【医学古今】 左側の病気に右側のツボで治療

2013年07月02日 07時00分

【大紀元日本7月2日】体の右側の症状を治療するために左側のツボ、左側の症状を治療するために、右側のツボを使う場合がよくあります。漢方医学の古典『黄帝内経』の中で、このような取穴法を「巨刺」(こし)あるいは「繆刺」(びゅうし)と呼びます。

 「巨刺」と「繆刺」は同じように左右交叉の取穴法ですが、「巨刺」は邪気が経脈の中にある時に、「繆刺」は邪気が絡脈の中にある時に使います。一般的に、邪気はまず皮膚に侵入し、それから次第に孫脈、絡脈、経脈、六腑、五臓の順番に深く侵入しますから、邪気が絡脈、或いは経脈の段階に留まれば、絡脈や経脈の特有の症状が現れるので、その時、「繆刺」か「巨刺」の取穴法で治療します。
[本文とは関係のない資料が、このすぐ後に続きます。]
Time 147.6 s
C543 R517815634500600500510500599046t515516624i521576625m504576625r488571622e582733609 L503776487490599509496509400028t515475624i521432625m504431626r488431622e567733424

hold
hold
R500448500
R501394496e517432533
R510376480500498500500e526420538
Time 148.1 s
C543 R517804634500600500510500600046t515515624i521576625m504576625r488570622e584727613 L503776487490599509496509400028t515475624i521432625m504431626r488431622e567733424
 『黄帝内経』の「繆刺論」に以下の例が記載されています。邪気が足少陰の絡脈に侵入し、心痛、胸満などの症状を起こしたら、足少陰腎経の然谷(ねんこく、内側の踝の下方)というツボを取って治療します。その場合に左側に症状があれば、右側のツボを取り、右側に症状があれば、左側のツボを取ります。

 邪気が足厥陰の絡脈に侵入し、鼡径部の痛みが起きれば、足厥陰脈の太衝(たいしょう、足第1指爪根部の外方)というツボを取って治療します。その場合に左側に症状があれば、右側のツボを取り、右側に症状があれば、左側のツボを取ります。
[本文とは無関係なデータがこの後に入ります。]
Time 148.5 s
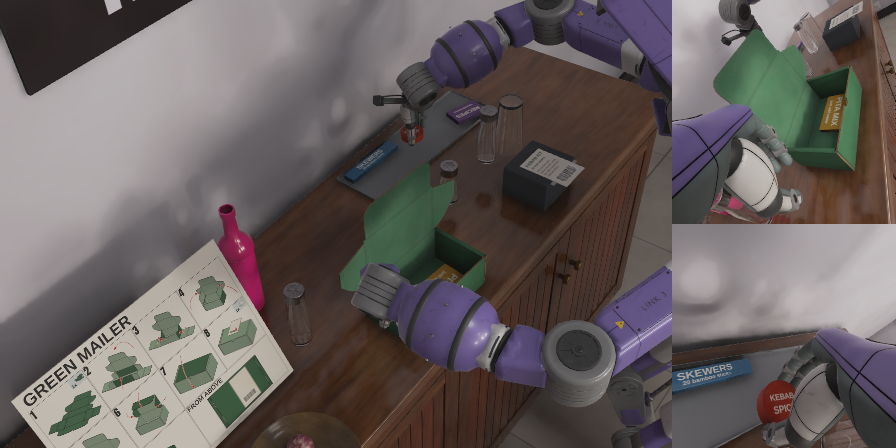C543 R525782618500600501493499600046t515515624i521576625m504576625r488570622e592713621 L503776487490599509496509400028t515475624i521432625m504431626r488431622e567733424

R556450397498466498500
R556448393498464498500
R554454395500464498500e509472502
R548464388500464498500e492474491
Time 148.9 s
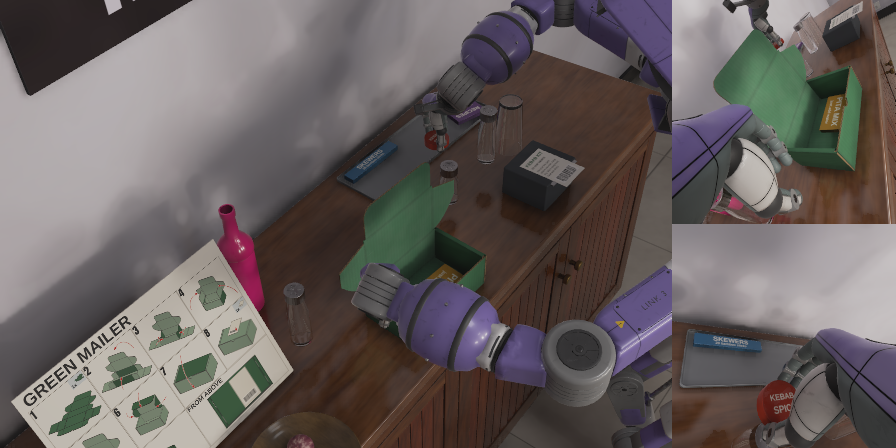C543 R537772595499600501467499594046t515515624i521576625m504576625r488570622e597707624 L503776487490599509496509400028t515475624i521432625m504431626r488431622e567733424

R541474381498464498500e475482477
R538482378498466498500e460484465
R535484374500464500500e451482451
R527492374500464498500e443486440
 邪気が足陽明の絡脈に侵入し、鼻水、鼻血、歯痛などの症状が起きれば、足の第2指の爪根部の厲兌(れいだ) というツボを取って治療します。その場合に左側に症状があれば、右側のツボを取り、右側に症状があれば、左側のツボを取ります。

 このような取穴法で治療できる病状はたくさんあります。もし左右ともに症状があれば、両側のツボを同時に取って治療します。
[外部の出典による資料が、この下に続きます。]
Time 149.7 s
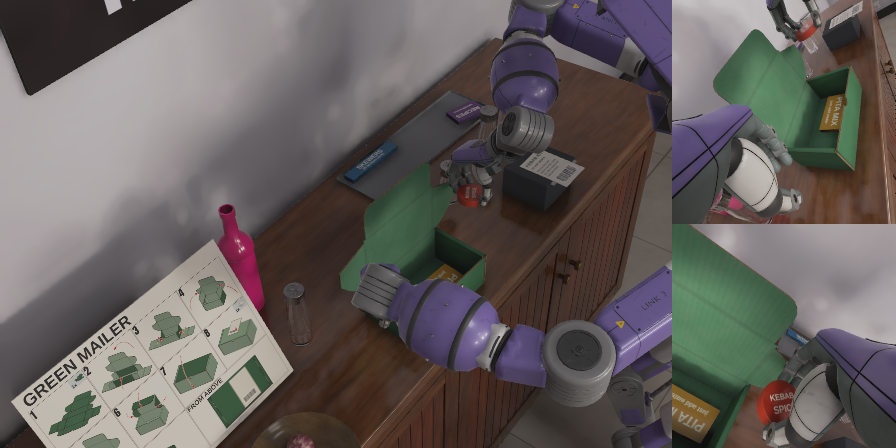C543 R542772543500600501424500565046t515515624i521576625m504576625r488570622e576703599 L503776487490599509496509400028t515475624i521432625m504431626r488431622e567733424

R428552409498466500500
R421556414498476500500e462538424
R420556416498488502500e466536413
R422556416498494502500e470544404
 私は、歯痛、耳鳴り、肩関節痛、股関節痛、手足の関節痛などにこの方法で治療し非常に良い効果が得られました。患者さんに「なぜ左側が痛いのに右側のツボに刺すのですか」と聞かれる場合は、この「巨刺」と「繆刺」の理論を説明します。治療後に症状が軽減すれば、不思議な顔をされながらも納得されます。